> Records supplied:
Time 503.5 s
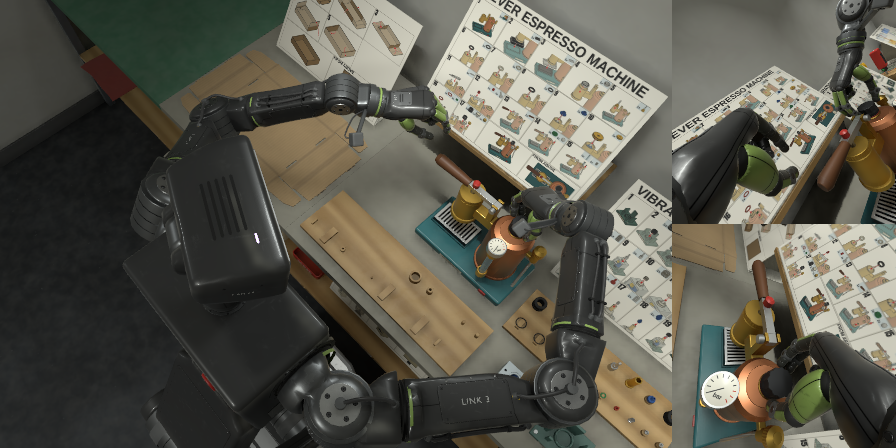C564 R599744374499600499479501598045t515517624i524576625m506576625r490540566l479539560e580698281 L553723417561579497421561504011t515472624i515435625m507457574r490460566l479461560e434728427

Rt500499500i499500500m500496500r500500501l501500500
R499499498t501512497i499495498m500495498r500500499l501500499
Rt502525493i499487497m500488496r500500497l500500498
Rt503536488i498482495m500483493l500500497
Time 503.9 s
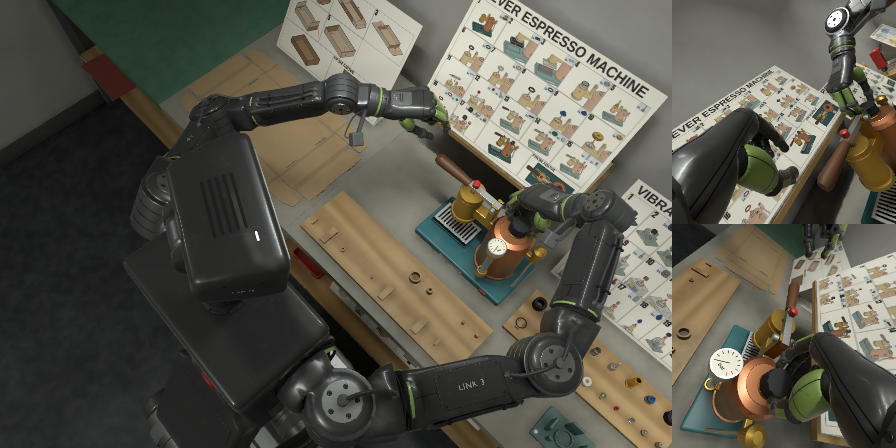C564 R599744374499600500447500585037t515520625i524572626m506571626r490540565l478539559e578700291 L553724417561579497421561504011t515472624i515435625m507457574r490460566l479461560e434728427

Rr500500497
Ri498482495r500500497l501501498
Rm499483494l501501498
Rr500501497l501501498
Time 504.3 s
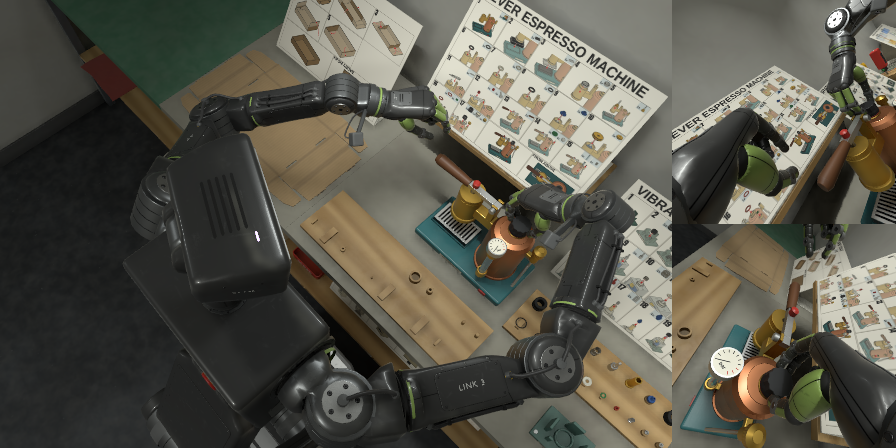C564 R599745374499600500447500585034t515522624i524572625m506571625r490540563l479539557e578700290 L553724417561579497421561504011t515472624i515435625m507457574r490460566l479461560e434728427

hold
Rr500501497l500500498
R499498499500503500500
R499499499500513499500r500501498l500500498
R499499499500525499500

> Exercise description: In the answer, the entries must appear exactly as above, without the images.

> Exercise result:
Time 503.5 s
C564 R599744374499600499479501598045t515517624i524576625m506576625r490540566l479539560e580698281 L553723417561579497421561504011t515472624i515435625m507457574r490460566l479461560e434728427

Rt500499500i499500500m500496500r500500501l501500500
R499499498t501512497i499495498m500495498r500500499l501500499
Rt502525493i499487497m500488496r500500497l500500498
Rt503536488i498482495m500483493l500500497
Time 503.9 s
C564 R599744374499600500447500585037t515520625i524572626m506571626r490540565l478539559e578700291 L553724417561579497421561504011t515472624i515435625m507457574r490460566l479461560e434728427

Rr500500497
Ri498482495r500500497l501501498
Rm499483494l501501498
Rr500501497l501501498
Time 504.3 s
C564 R599745374499600500447500585034t515522624i524572625m506571625r490540563l479539557e578700290 L553724417561579497421561504011t515472624i515435625m507457574r490460566l479461560e434728427

hold
Rr500501497l500500498
R499498499500503500500
R499499499500513499500r500501498l500500498
R499499499500525499500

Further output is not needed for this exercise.